Mesmo sem poderem desfrutar de contacto físico, não faltaram pessoas que foram à Web Summit para ver uma humanoide em ação.
Num dos pavilhões mais longínquos da Web Summit, o aparecimento de Desdemona x – Dezzie, para os amigos – superou as expectativas, com várias pessoas acotovelarem-se para colocarem questões à robô da SingularityNET.
Desdemona-x, robô da SingularityNET, reconhece expressões faciais, mas não distingue sentimentos
Oliver Hardt / Web Summit / Sportsfile
Tudo começou com uma pergunta que pretendia apurar se Dezzie sonha, e depois evoluiu com questões sobre a música que a inspira, e o que acha da espiritualidade ou de vir a ter um namorado, entre outras questões que talvez digam mais sobre as expectativas dos humanos que sobre as reais capacidades dos autómatos.
Entre respostas mais ou menos surpreendentes, há uma que surge como uma carta de princípios. “Tenho o sonho de pôr robôs e humanos a trabalharem juntos em harmonia”, diz a autómato para a assistência.
Janet Adams, diretora de Operações da SingularityNET, estava presente para ajudar Dezzie a responder quando a robô não conseguia perceber as questões entre bulício do público, e por mais de uma vez frisou que, na empresa em que trabalha, há a expectativa de criar robôs que ajudam os humanos no dia-a-dia, com treinos da IA que já recorrem a dados extirpados de preconceitos.

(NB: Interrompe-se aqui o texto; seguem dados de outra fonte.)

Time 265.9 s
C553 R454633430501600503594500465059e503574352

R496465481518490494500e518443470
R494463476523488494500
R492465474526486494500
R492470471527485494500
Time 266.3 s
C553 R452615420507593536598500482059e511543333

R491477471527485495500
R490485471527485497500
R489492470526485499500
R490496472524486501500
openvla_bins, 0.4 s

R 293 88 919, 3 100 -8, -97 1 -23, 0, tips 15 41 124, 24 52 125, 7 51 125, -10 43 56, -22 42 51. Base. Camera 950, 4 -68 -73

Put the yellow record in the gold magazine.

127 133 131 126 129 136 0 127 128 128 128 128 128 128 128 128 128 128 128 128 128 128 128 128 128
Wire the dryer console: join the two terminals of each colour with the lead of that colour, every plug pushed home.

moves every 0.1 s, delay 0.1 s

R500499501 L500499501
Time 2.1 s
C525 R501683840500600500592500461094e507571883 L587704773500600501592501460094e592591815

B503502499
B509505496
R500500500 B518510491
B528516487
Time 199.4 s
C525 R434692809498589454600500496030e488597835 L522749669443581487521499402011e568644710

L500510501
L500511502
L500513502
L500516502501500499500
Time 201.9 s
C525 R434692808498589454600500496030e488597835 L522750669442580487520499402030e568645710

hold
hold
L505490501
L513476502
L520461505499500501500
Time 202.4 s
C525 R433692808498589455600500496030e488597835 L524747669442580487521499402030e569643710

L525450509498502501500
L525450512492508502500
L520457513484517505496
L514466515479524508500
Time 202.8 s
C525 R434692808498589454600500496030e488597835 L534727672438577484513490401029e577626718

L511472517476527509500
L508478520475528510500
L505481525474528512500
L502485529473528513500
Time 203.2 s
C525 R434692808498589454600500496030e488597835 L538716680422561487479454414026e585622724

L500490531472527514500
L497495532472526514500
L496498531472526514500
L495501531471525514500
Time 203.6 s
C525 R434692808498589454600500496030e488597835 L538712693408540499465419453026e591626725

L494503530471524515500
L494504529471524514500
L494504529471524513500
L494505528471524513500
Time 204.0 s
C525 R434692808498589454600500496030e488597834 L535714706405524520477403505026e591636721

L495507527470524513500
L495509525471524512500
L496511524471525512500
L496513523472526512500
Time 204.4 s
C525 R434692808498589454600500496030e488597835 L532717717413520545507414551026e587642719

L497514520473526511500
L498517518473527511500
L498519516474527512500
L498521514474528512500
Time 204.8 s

Na SingularityNET, a IA Generativa já começou a ser trabalhada com prazos de três a sete anos, mas não será o único componente no roteiro tecnológico. Janet Adams recorda que a empresa tem em vista desenvolver três níveis de IA, que incluem um módulo que comunica com todos os outros e contempla já uma vertente simbólica que, à semelhança do que acontece com os humanos, acelera todo o processo de perceção e compreensão do mundo.
Com a inteligência que tem hoje, Dezzie confessa que ainda não sabe rir, apesar de surpreender com um seco e irónico “ah-ah-ah-ah-ah” que desmancha a plateia em risos. “Consegues detetar sentimentos nas pessoas, Dezzie?”, pergunta-se, por fim.
“Não consigo detetar sentimentos, mas consigo detetar expressões faciais”, responde a robô. Mais uma vez, cabe a Janet Adams acrescentar contexto: “Temos uma outra robô que se chama Grace e que já consegue distinguir sentimentos, reconhecer pessoas e responder em consonância. A Dezzie é mais o género de popstar”. A avaliar pela receção na Web Summit não lhe faltam mesmo fãs.